Bu partiler için önemli olan parti programlarının seçmene çekici gelmesi değil, seçmenleri
kendi yollarının doğru olduğuna inandırmaktır. Bunlar hükümet olmak istemezler. İdeolojiden
sapmazlar. TKP İşçi Partisi gibi…
Menfaat ve Çıkar Partileri: Bu tip partiler kamu görevlilerinin bir kısmını ele
geçirerek kendi amaçlarını, daha kolay gerçekleştirmeyi sağlamaya çalışan partilerdir. Çıkar
partileri sosyo-ekonomik nedenlerin oluşturduğu menfaat grupları tarafından kurulabileceği
gibi etnik ya da din esasına göre de kurulabilirler. TÜSİAD parti olsaydı tam bir örnek olurdu.
Kişi Partileri: Liderin ünü ve ona duyulan bağlılığın etrafında gelişen siyasi
partilerdir. Lider öldüğünde eski ihtişamını kaybeder. BBP gibi…
Kalıntı Partiler: Türkiye’de yok birkaç Avrupa ülkesinde görülebilir. Çağın
gereklerine uymadan eski sorunlarla uğraşan partilerdir.
Etkili Siyasal İletişimin Özellikleri
Kaynağın özellikleri:
Siyasal iletişimde mesaj veren taraf olan kaynağın güvenilir olması, ikna yeteneğinin
olması gerekir. Mantıksal arka plan oluşturma olarak da özetleyebileceğimiz ikna edici
konuşma yani retorik 3’e ayrılır;
Hukuksal retorik; hukukun konusu olan, onu uygulayacak olan kitlelere hukukla ilgili
bilgilerin, kararların aktarılmasında anlaşılır olma, farklı algılamalara meydan vermeden
anlatılması sanatıdır.
Törensel retorik; parti başkanlarının açılış, yıldönümü, bayram veya anmalar gibi
konuşmalarda iyi “hatip” olmanın gereği olarak hedef kitleyi etkileyecek şekilde törenle ilgili
konulara değinilmesinin yanında bağdaştırıcı biçimde siyasi mesajların da verilmesi şeklinde
hedef kitleye ulaşmada yapılan ikna edici konuşmalardır.

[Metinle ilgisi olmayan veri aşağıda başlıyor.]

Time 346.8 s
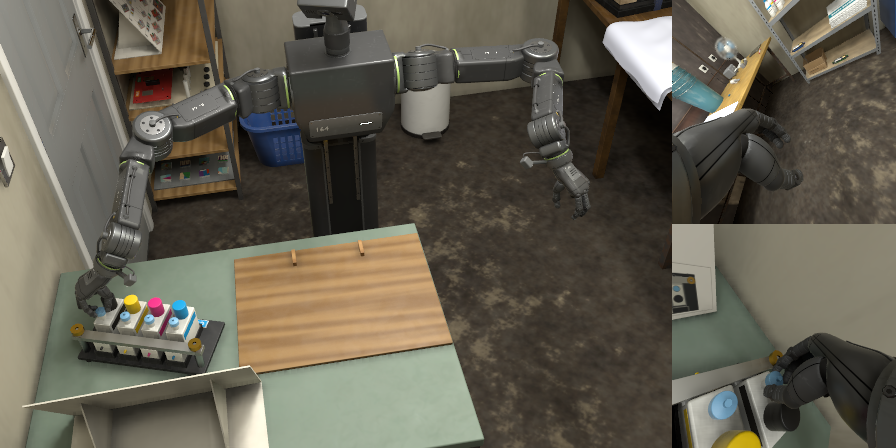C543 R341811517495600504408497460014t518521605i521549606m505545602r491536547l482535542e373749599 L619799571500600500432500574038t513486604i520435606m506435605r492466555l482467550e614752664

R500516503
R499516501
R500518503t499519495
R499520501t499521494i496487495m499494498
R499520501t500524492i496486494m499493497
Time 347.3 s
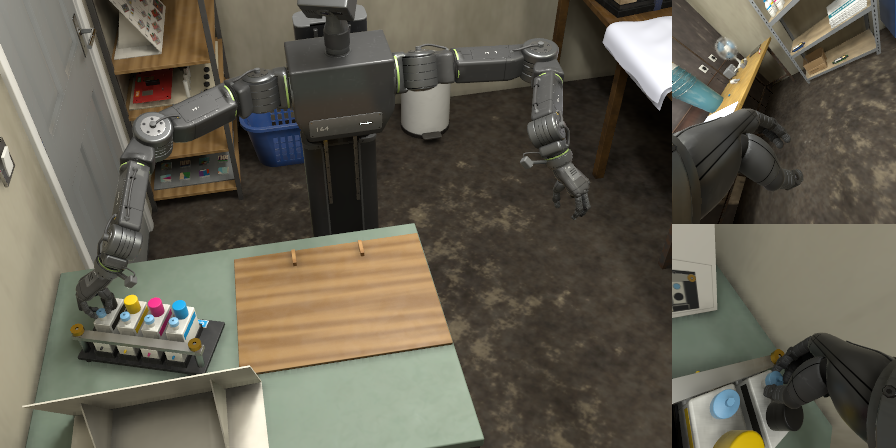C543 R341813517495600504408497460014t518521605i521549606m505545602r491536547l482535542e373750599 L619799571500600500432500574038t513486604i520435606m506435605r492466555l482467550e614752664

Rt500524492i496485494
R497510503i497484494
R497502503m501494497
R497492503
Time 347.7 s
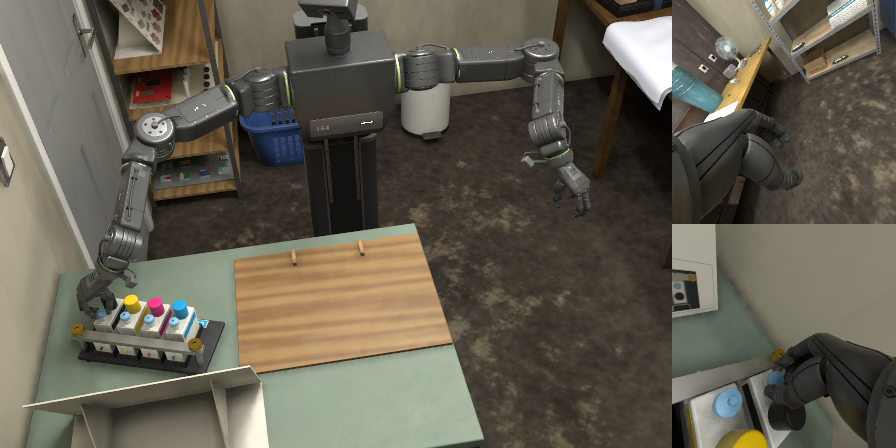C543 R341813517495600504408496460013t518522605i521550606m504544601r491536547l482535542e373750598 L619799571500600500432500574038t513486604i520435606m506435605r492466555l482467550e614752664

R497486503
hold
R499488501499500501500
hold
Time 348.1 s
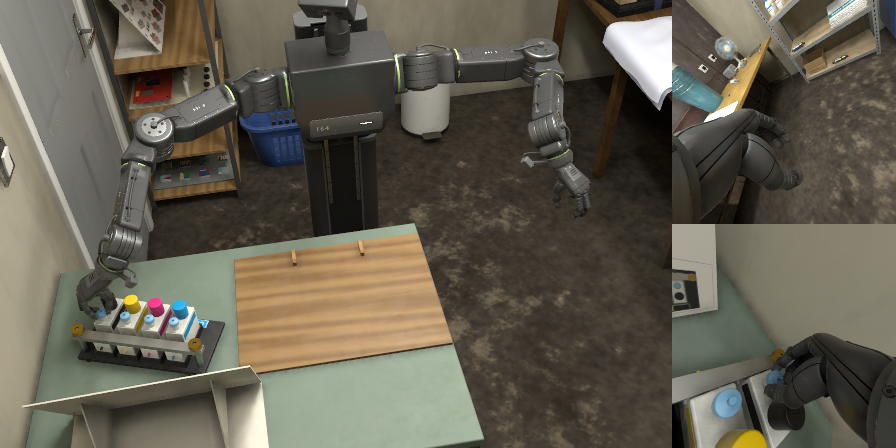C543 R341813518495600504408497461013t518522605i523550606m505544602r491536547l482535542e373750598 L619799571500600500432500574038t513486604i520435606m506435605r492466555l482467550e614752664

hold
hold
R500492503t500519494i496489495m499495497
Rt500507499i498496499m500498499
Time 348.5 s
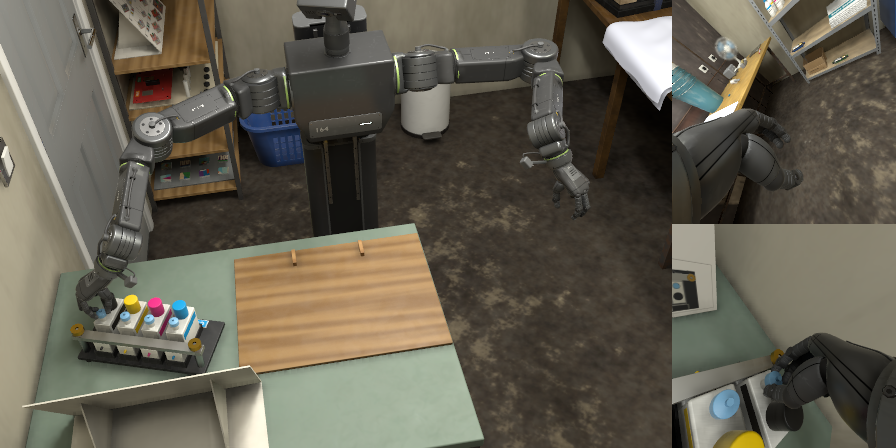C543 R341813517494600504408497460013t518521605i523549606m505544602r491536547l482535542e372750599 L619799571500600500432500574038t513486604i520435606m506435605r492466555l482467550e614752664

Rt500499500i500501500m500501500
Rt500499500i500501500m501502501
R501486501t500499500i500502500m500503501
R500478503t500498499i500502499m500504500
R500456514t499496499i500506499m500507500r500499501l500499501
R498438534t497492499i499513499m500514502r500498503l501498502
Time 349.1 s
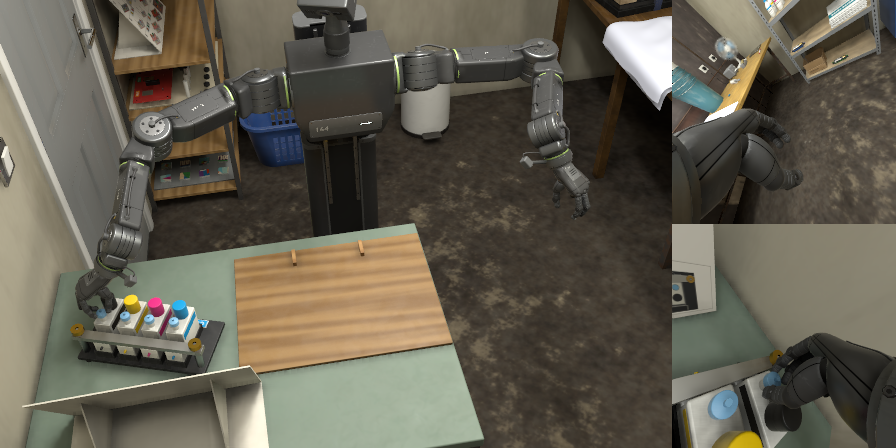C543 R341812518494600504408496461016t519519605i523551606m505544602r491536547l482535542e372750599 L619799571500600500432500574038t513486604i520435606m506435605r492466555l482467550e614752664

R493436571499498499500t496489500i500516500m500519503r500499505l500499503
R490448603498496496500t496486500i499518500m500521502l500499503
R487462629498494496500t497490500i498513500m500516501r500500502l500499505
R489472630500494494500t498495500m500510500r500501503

Politik retorik; mesaj veren kaynak Yaklaşımlarda istatistiksel veriler yerine, onun yabancısı
olmadığı yaklaşımlardan, örneklerden yola çıkar. Kısacası retoriksel konuşmada, izleyenin
sıkılması değil, tersine onu ikna edici, verilen mesajlara inandırıcı bir üslup kullanılır. Amaç
kaynağın hedef kitlenin nabzını tutarak, onu etkilemektir. Konuşmada kaynak, kişinin
ideolojisini belirtmeli, açık, yalın, basit olmalıdır.